Elsevier

Journal of Power Sources

Volume 301, 1 January 2016, Pages 160-169
Journal of Power Sources

Ultrafast synthesis of flower-like ordered Pd3Pb nanocrystals with superior electrocatalytic activities towards oxidation of formic acid and ethanol

https://doi.org/10.1016/j.jpowsour.2015.09.114Get rights and content

Highlights

  • Pd3Pb nanocrystals with different morphologies were synthesized by various methods.

  • Ordered flower-like Pd3Pb obtained within 10 s by polyol method.

  • Superior catalytic activities in formic acid and ethanol oxidation compared to Pd/C.

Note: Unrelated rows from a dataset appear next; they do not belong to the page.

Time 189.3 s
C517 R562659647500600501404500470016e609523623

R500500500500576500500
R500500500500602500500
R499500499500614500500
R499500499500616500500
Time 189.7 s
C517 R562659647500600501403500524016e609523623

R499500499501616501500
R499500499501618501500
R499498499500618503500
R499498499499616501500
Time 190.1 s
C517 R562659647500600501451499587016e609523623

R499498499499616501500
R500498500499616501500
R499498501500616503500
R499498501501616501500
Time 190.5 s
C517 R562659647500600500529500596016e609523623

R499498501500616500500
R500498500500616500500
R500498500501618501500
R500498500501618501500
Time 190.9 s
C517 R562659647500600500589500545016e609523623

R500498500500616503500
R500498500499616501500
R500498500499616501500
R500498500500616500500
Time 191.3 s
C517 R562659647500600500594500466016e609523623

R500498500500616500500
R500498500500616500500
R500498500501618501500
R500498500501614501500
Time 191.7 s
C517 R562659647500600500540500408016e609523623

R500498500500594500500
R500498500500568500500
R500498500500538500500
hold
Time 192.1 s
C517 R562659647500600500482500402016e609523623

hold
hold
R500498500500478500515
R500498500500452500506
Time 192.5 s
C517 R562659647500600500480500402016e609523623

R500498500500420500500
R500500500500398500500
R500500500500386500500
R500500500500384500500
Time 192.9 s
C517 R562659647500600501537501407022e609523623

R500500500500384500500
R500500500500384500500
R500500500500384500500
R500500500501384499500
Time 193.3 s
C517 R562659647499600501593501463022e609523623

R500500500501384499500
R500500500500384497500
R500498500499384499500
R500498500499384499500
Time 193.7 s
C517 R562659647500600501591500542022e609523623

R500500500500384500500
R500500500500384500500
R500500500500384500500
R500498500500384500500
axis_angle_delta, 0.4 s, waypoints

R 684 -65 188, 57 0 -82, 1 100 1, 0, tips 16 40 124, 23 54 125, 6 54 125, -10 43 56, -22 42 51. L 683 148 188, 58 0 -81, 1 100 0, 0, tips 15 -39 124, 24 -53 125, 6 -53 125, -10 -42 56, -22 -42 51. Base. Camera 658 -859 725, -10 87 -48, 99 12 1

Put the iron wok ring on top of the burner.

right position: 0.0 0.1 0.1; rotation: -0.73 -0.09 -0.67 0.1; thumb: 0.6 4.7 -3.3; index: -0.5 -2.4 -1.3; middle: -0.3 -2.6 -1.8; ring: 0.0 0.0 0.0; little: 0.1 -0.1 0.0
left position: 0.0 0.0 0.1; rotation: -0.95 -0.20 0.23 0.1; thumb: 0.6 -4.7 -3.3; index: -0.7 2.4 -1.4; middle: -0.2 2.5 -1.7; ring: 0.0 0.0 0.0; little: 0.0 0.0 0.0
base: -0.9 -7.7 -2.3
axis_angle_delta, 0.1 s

  • Pd3Pb catalysts were found to be more stable compared to commercial Pd/C.

Abstract

Ordered intermetallic nanocrystals with high surface area are highly promising as efficient catalysts for fuel cell applications because of their unique electrocatalytic properties. The present work discusses about the controlled synthesis of ordered intermetallic Pd3Pb nanocrystals in different morphologies at relatively low temperature for the first time by polyol and hydrothermal methods both in presence and absence of surfactant. Here for the first time we report surfactant free synthesis of ordered flower-like intermetallic Pd3Pb nanocrystals in 10 s. The structural characteristics of the nanocrystals are confirmed by powder X-ray diffraction, transmission electron microscopy, field emission scanning electron microscopy, X-ray photoelectron spectroscopy and energy-dispersive X-ray spectroscopy. The as synthesized ordered Pd3Pb nanocrystals exhibit far superior electrocatalytic activity and durability towards formic acid and ethanol oxidation over commercially available Pd black (Pd/C). The morphological variation of nanocrystals plays a crucial role in the electrocatalytic oxidation of formic acid and ethanol. Among the catalysts, the flower-like Pd3Pb shows enhanced activity and stability in electrocatalytic formic acid and ethanol oxidation. The current density and mass activity of flower-like Pd3Pb catalyst are higher by 2.5 and 2.4 times than that of Pd/C for the formic acid oxidation and 1.5 times each for ethanol oxidation.

Graphical abstract

A facile and ultrafast method was employed for the synthesis of ordered Pd3Pb. The material showed outstanding catalytic activity towards ethanol and formic acid oxidation compared to the commercial Pd on carbon support.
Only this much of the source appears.